Deputy Prime Minister David Lammy used the OpenAI Frontiers conference in London on 23 October to set out how ministers intend to put artificial intelligence to work across the state. He confirmed OpenAI will offer a UK data residency option and announced a further rollout of the Ministry of Justice’s Justice Transcribe to 1,000 probation officers, with the department estimating 240,000 days of administrative time saved each year.
OpenAI said the UK data residency capability will be available from Friday 24 October for customers using the API Platform, ChatGPT Enterprise and ChatGPT Edu. The company also referenced a new agreement with the Ministry of Justice to support secure use of its tools, positioning the UK option as a route to meet local data protection preferences.
Reuters reported the UK residency launch alongside the government’s partnership with OpenAI, noting that the move aims to bolster privacy assurances for public bodies and regulated sectors. For procurement teams, the timing is immediate: provisioning for a UK-at-rest option begins this week.
Justice Transcribe, trialled in probation, automatically records and transcribes supervision sessions to reduce paperwork and improve the quality of case notes.
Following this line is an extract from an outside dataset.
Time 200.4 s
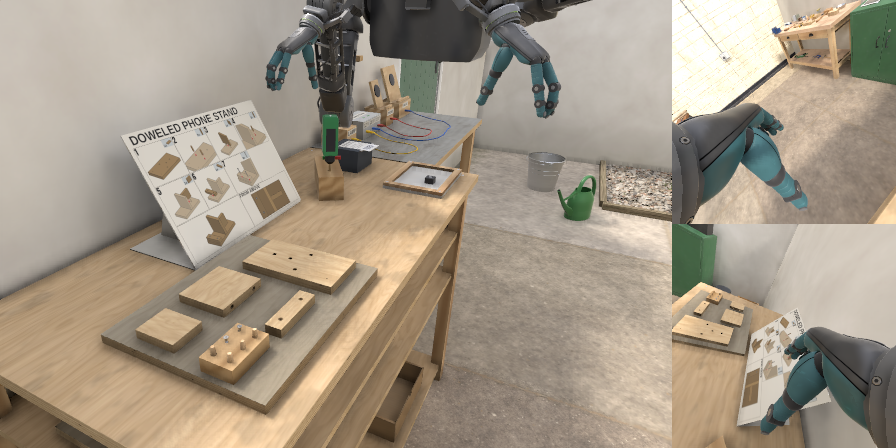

According to the Deputy Prime Minister, 80% of surveyed officers reported better engagement with people on probation; today’s expansion equips 1,000 additional officers, with time savings redeployed to rehabilitation and risk management.
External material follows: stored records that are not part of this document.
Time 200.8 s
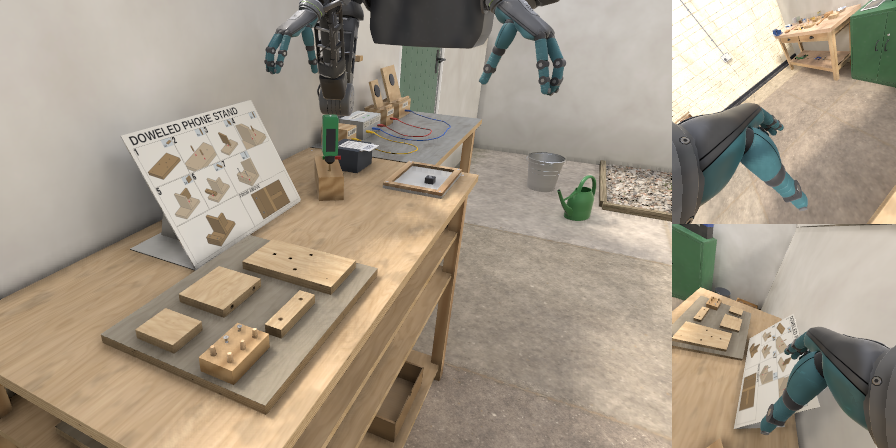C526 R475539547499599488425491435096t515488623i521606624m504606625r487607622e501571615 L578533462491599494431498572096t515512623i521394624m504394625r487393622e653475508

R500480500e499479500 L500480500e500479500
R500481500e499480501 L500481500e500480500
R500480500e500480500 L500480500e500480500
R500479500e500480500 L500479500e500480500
Two other operational examples were highlighted. Consult, built by the government’s i.AI team, uses topic modelling to process consultation responses at speed; officials describe potential savings of tens of thousands of analysis days per year, with recent use on the independent water review. DERM, a NICE‑endorsed AI for skin‑lesion triage, is being used in NHS teledermatology pathways to free specialist capacity and reduce waiting times.
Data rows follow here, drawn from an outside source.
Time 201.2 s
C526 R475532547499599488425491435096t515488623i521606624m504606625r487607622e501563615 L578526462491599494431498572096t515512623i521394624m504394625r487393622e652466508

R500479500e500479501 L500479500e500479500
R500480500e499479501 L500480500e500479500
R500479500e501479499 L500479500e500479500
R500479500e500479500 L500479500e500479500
The speech situated these deployments within the Prime Minister’s AI Opportunities Action Plan, which the government adopted in January, and within new transatlantic initiatives. The UK‑US Technology Prosperity Deal, signed in mid‑September, commits both governments to deepen cooperation on advanced technologies, while Whitehall’s AI Growth Zones policy aims to channel investment and jobs to regional hubs.
The first AI Growth Zone in the North East is projected to support over 5,000 jobs and attract up to £30 billion in private investment, with partners including NVIDIA, OpenAI and British firm Nscale to expand compute capacity. Officials pitch the zone as a practical platform for skills, research and industrial adoption.
Infrastructure constraints will be central to delivery. Independent reporting has already flagged water and energy pressures associated with data centre build‑out, including concerns near early growth‑zone sites; ministers say sustainability requirements will be embedded as schemes progress.
For data protection leads, OpenAI’s residency option addresses a common blocker but does not remove the need for diligence. OpenAI’s documentation notes that some categories of metadata and certain features can involve processing outside the chosen region; organisations should check scope, feature compatibility and auditability before enabling the UK region.
Within justice, the Ministry of Justice’s Justice AI Unit is scaling secure AI assistants (including ChatGPT Enterprise and Microsoft tools) across the department under an “AI for All” campaign, targeting general availability by end‑2025. Early pilots report material time savings for staff handling transcription, drafting and summarisation tasks.
The government frames this programme as part of a wider push to lift public‑sector productivity and service quality, while anchoring private‑sector investment via the Tech Prosperity Deal and regional growth policy. Industry leaders have argued the UK can build a leading position if it matches talent with infrastructure; recent commentary from NVIDIA has been supportive of that direction.
Policy Wire analysis: today’s commitments give delivery teams immediate actions. Departments can begin residency checks with vendors, refresh DPIAs and procurement baselines, and schedule evaluations of Justice Transcribe and Consult against local workflows. In parallel, watch for the formal activation of UK data residency, further Growth Zone designations, and MoJ performance data on admin time released back to the frontline.